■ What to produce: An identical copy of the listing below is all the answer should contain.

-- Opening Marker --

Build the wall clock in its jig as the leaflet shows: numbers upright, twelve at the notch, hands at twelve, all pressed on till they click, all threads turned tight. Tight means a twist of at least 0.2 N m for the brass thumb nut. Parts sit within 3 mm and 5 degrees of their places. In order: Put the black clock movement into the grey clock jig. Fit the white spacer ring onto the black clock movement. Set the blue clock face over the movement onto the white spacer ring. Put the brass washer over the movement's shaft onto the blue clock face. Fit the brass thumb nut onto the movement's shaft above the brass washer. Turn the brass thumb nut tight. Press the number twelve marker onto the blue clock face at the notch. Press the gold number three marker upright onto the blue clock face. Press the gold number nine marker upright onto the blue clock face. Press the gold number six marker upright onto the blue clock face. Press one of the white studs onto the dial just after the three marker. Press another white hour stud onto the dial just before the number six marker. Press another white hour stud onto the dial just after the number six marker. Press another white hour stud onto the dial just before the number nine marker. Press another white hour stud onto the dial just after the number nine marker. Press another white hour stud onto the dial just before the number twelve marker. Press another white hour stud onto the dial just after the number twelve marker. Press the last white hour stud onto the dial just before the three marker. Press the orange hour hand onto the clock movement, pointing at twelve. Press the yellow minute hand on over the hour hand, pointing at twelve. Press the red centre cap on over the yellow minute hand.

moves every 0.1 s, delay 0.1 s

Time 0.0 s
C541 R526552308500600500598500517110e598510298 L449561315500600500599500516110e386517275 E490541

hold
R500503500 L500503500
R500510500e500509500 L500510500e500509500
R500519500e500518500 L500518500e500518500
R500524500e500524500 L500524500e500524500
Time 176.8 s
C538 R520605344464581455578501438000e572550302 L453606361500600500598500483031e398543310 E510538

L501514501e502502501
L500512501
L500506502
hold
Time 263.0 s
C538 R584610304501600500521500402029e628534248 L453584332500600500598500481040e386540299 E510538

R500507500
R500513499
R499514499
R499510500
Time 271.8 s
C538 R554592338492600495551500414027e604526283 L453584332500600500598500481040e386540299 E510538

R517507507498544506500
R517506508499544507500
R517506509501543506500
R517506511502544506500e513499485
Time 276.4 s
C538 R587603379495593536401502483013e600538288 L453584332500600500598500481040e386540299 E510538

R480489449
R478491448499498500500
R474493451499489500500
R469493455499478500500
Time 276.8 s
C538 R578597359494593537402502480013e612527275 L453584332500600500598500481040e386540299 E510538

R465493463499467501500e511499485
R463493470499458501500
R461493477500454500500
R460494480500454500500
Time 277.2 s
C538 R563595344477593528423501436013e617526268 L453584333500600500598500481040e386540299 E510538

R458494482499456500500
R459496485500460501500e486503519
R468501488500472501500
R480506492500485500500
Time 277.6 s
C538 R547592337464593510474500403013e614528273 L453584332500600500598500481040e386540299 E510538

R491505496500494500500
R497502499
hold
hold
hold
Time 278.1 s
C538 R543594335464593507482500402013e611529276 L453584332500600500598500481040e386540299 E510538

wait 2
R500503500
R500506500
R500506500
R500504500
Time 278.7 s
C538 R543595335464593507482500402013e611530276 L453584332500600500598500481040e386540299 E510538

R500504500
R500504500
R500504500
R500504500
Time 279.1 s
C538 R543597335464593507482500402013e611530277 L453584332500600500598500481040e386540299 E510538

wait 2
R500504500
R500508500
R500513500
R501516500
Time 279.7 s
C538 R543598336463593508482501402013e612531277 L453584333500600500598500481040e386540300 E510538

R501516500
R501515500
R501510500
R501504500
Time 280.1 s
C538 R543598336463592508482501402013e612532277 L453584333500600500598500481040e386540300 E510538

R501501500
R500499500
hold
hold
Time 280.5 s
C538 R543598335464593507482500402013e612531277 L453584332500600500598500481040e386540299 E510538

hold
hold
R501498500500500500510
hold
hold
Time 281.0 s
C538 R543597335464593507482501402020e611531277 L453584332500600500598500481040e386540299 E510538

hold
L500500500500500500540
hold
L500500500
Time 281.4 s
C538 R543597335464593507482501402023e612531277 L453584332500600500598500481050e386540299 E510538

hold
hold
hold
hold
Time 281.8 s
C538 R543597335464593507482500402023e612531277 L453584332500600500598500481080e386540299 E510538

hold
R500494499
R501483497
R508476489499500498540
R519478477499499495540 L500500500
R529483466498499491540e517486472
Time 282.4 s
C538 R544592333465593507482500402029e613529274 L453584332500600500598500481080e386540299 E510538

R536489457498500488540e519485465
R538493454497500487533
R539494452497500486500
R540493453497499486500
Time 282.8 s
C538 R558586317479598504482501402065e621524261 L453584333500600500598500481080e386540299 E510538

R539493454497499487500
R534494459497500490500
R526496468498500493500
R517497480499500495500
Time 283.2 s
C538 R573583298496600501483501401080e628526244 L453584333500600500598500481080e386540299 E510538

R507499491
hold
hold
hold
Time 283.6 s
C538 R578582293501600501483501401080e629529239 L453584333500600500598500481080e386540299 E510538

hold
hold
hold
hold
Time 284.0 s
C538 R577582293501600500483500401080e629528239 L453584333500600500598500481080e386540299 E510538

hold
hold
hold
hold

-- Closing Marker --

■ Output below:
Build the wall clock in its jig as the leaflet shows: numbers upright, twelve at the notch, hands at twelve, all pressed on till they click, all threads turned tight. Tight means a twist of at least 0.2 N m for the brass thumb nut. Parts sit within 3 mm and 5 degrees of their places. In order: Put the black clock movement into the grey clock jig. Fit the white spacer ring onto the black clock movement. Set the blue clock face over the movement onto the white spacer ring. Put the brass washer over the movement's shaft onto the blue clock face. Fit the brass thumb nut onto the movement's shaft above the brass washer. Turn the brass thumb nut tight. Press the number twelve marker onto the blue clock face at the notch. Press the gold number three marker upright onto the blue clock face. Press the gold number nine marker upright onto the blue clock face. Press the gold number six marker upright onto the blue clock face. Press one of the white studs onto the dial just after the three marker. Press another white hour stud onto the dial just before the number six marker. Press another white hour stud onto the dial just after the number six marker. Press another white hour stud onto the dial just before the number nine marker. Press another white hour stud onto the dial just after the number nine marker. Press another white hour stud onto the dial just before the number twelve marker. Press another white hour stud onto the dial just after the number twelve marker. Press the last white hour stud onto the dial just before the three marker. Press the orange hour hand onto the clock movement, pointing at twelve. Press the yellow minute hand on over the hour hand, pointing at twelve. Press the red centre cap on over the yellow minute hand.

moves every 0.1 s, delay 0.1 s

Time 0.0 s
C541 R526552308500600500598500517110e598510298 L449561315500600500599500516110e386517275 E490541

hold
R500503500 L500503500
R500510500e500509500 L500510500e500509500
R500519500e500518500 L500518500e500518500
R500524500e500524500 L500524500e500524500
Time 176.8 s
C538 R520605344464581455578501438000e572550302 L453606361500600500598500483031e398543310 E510538

L501514501e502502501
L500512501
L500506502
hold
Time 263.0 s
C538 R584610304501600500521500402029e628534248 L453584332500600500598500481040e386540299 E510538

R500507500
R500513499
R499514499
R499510500
Time 271.8 s
C538 R554592338492600495551500414027e604526283 L453584332500600500598500481040e386540299 E510538

R517507507498544506500
R517506508499544507500
R517506509501543506500
R517506511502544506500e513499485
Time 276.4 s
C538 R587603379495593536401502483013e600538288 L453584332500600500598500481040e386540299 E510538

R480489449
R478491448499498500500
R474493451499489500500
R469493455499478500500
Time 276.8 s
C538 R578597359494593537402502480013e612527275 L453584332500600500598500481040e386540299 E510538

R465493463499467501500e511499485
R463493470499458501500
R461493477500454500500
R460494480500454500500
Time 277.2 s
C538 R563595344477593528423501436013e617526268 L453584333500600500598500481040e386540299 E510538

R458494482499456500500
R459496485500460501500e486503519
R468501488500472501500
R480506492500485500500
Time 277.6 s
C538 R547592337464593510474500403013e614528273 L453584332500600500598500481040e386540299 E510538

R491505496500494500500
R497502499
hold
hold
hold
Time 278.1 s
C538 R543594335464593507482500402013e611529276 L453584332500600500598500481040e386540299 E510538

wait 2
R500503500
R500506500
R500506500
R500504500
Time 278.7 s
C538 R543595335464593507482500402013e611530276 L453584332500600500598500481040e386540299 E510538

R500504500
R500504500
R500504500
R500504500
Time 279.1 s
C538 R543597335464593507482500402013e611530277 L453584332500600500598500481040e386540299 E510538

wait 2
R500504500
R500508500
R500513500
R501516500
Time 279.7 s
C538 R543598336463593508482501402013e612531277 L453584333500600500598500481040e386540300 E510538

R501516500
R501515500
R501510500
R501504500
Time 280.1 s
C538 R543598336463592508482501402013e612532277 L453584333500600500598500481040e386540300 E510538

R501501500
R500499500
hold
hold
Time 280.5 s
C538 R543598335464593507482500402013e612531277 L453584332500600500598500481040e386540299 E510538

hold
hold
R501498500500500500510
hold
hold
Time 281.0 s
C538 R543597335464593507482501402020e611531277 L453584332500600500598500481040e386540299 E510538

hold
L500500500500500500540
hold
L500500500
Time 281.4 s
C538 R543597335464593507482501402023e612531277 L453584332500600500598500481050e386540299 E510538

hold
hold
hold
hold
Time 281.8 s
C538 R543597335464593507482500402023e612531277 L453584332500600500598500481080e386540299 E510538

hold
R500494499
R501483497
R508476489499500498540
R519478477499499495540 L500500500
R529483466498499491540e517486472
Time 282.4 s
C538 R544592333465593507482500402029e613529274 L453584332500600500598500481080e386540299 E510538

R536489457498500488540e519485465
R538493454497500487533
R539494452497500486500
R540493453497499486500
Time 282.8 s
C538 R558586317479598504482501402065e621524261 L453584333500600500598500481080e386540299 E510538

R539493454497499487500
R534494459497500490500
R526496468498500493500
R517497480499500495500
Time 283.2 s
C538 R573583298496600501483501401080e628526244 L453584333500600500598500481080e386540299 E510538

R507499491
hold
hold
hold
Time 283.6 s
C538 R578582293501600501483501401080e629529239 L453584333500600500598500481080e386540299 E510538

hold
hold
hold
hold
Time 284.0 s
C538 R577582293501600500483500401080e629528239 L453584333500600500598500481080e386540299 E510538

hold
hold
hold
hold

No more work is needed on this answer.